American trick shooter

Lillian Frances Smith (August 4, 1871 – February 3, 1930) was an American trick shooter and trick rider who joined Buffalo Bill's Wild West in 1886, at the age of fourteen. She was billed as "the champion California huntress," and was a direct rival to Annie Oakley in the show.

==Biography==
Lillian Frances Smith was born on August 4, 1871 in Coleville, California to Levi Woodbury Smith, Jr. and Rebecca T. Robinson, the third of four children. Her parents were originally from Massachusetts and moved to Coleville in 1867. Smith began shooting at the age of 7 and was competing at 10. In 1886, at the age of 15, she joined Buffalo Bill's Wild West show, where she met her rival, Annie Oakley. They were never on friendly terms; Smith was a braggart and at one point declared "Annie Oakley was done for." Moreover, in contrast to Oakley, who was an extremely conservative dresser, Smith enjoyed flashy clothing and had a reputation as a "shameless flirt." Both Smith and Oakley traveled to Great Britain with the Wild West show and met Queen Victoria in 1887. Smith's poor performance at the annual Wimbledon rifle competition (as opposed to Oakley's favorable performance) brought mocking coverage by both the British and American press.
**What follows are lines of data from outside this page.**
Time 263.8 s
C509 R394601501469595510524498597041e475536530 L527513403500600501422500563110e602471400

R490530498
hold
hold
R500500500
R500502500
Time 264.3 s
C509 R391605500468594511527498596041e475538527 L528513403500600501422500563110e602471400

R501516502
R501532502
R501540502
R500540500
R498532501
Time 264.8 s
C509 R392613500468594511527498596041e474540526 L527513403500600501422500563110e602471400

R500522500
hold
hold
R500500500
A friend of Smith attempted to reverse the roles of Smith and Oakley in his recounting of the competition, but the claims received public responses by reputable sources. Smith left the show in 1889, as Oakley returned.
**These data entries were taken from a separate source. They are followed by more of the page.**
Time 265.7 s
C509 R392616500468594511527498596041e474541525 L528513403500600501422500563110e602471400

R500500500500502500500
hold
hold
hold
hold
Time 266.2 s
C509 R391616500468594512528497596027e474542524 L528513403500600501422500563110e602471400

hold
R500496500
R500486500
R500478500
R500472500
In 1907, Smith moved permanently to Oklahoma and became a fixture with the Miller Brothers 101 Ranch Wild West Show, performing as "Princess Wenona", a fictionalized Sioux princess. However, she continued to perform in other shows like Pawnee Bill's. After another 13 years as a record-setting sharpshooter and performer, Smith retired around 1920 and died in 1930 in Ponca City, Oklahoma, the home town of the 101 Ranch. She is buried at Odd Fellows Cemetery in Ponca City. Her grave was unmarked until a monumental headstone was placed there in 1999 by the 101 Ranch Old Timers Association. Another source mentions there was a small headstone with the name "P. Wenona" buried under the grass over time since her interment.

Smith was in at least four relationships throughout her life. She was formally married to James "Jim Kid" Willoughby and had common-law relationships with her other three husbands. The order of her husbands has differed between sources. All of her marriages ended in divorce. She did not have any children.